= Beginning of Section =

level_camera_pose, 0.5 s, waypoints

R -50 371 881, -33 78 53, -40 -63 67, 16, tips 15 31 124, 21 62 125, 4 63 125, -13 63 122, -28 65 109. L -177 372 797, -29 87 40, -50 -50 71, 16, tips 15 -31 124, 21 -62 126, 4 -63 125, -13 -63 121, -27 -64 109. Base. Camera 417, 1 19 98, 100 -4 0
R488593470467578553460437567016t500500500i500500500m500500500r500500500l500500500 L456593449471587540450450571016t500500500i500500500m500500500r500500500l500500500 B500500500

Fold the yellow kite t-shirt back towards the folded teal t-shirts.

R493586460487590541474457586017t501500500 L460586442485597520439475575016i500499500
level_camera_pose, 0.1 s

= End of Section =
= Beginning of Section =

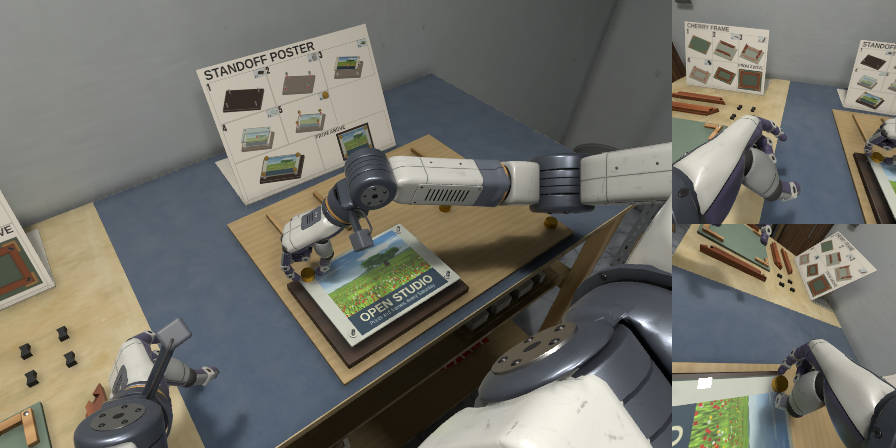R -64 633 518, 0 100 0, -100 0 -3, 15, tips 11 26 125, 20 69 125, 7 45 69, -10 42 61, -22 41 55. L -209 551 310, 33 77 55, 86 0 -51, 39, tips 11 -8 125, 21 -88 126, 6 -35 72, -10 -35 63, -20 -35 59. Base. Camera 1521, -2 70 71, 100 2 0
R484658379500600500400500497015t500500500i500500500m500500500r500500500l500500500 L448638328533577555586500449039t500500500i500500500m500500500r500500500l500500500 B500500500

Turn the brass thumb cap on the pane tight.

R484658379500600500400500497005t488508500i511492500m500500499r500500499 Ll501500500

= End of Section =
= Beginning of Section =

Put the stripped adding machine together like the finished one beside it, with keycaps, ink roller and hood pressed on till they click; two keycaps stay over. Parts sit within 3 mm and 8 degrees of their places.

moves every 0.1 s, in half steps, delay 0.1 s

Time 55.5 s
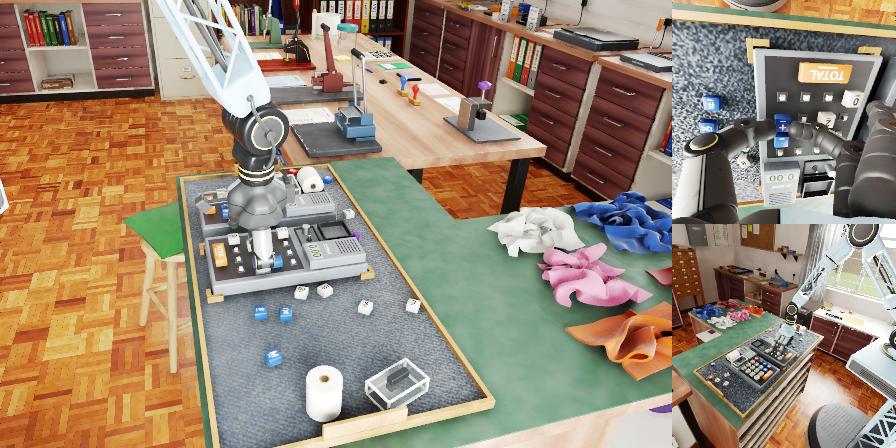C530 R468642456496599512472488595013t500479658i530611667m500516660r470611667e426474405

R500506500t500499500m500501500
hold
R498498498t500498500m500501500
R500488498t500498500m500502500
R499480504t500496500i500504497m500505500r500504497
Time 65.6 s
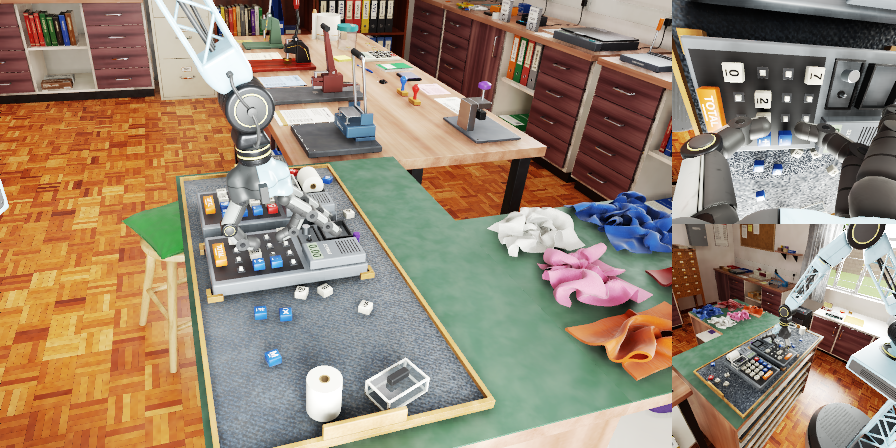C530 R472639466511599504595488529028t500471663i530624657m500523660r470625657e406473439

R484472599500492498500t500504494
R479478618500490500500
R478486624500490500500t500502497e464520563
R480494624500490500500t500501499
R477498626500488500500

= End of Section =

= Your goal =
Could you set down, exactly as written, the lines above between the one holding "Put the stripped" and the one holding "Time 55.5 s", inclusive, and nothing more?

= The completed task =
Put the stripped adding machine together like the finished one beside it, with keycaps, ink roller and hood pressed on till they click; two keycaps stay over. Parts sit within 3 mm and 8 degrees of their places.

moves every 0.1 s, in half steps, delay 0.1 s

Time 55.5 s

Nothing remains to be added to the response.